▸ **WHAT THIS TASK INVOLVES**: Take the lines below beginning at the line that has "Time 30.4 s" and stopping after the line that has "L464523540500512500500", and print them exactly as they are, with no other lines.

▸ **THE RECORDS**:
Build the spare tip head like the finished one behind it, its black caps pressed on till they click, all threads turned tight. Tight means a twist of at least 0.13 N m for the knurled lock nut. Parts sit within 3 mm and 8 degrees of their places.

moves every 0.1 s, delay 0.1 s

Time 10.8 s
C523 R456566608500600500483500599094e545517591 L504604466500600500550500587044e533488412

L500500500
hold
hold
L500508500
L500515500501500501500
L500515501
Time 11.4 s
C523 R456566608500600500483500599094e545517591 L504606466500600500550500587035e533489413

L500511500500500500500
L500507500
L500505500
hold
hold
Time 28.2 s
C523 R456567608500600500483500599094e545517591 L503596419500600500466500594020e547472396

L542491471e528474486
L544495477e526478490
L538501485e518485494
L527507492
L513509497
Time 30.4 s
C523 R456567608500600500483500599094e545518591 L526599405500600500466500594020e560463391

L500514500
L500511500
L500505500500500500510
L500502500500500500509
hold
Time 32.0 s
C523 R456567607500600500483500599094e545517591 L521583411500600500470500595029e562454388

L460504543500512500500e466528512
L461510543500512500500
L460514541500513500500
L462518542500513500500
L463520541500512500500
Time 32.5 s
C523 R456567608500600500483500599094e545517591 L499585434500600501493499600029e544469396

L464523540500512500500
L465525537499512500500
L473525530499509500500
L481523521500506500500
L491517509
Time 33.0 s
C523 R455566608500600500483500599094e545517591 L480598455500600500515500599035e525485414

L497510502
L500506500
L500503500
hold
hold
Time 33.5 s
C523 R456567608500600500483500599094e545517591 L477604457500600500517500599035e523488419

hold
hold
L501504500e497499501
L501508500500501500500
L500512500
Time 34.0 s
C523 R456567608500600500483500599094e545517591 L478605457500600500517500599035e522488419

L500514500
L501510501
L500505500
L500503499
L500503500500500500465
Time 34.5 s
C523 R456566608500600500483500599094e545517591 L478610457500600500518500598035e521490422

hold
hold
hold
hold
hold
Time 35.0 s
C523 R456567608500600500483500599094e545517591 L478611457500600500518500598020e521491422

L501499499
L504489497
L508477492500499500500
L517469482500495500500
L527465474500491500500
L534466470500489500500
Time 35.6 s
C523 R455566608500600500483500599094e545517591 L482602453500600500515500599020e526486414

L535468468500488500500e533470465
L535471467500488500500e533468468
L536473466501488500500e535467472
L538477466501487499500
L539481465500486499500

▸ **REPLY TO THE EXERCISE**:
Time 30.4 s
C523 R456567608500600500483500599094e545518591 L526599405500600500466500594020e560463391

L500514500
L500511500
L500505500500500500510
L500502500500500500509
hold
Time 32.0 s
C523 R456567607500600500483500599094e545517591 L521583411500600500470500595029e562454388

L460504543500512500500e466528512
L461510543500512500500
L460514541500513500500
L462518542500513500500
L463520541500512500500
Time 32.5 s
C523 R456567608500600500483500599094e545517591 L499585434500600501493499600029e544469396

L464523540500512500500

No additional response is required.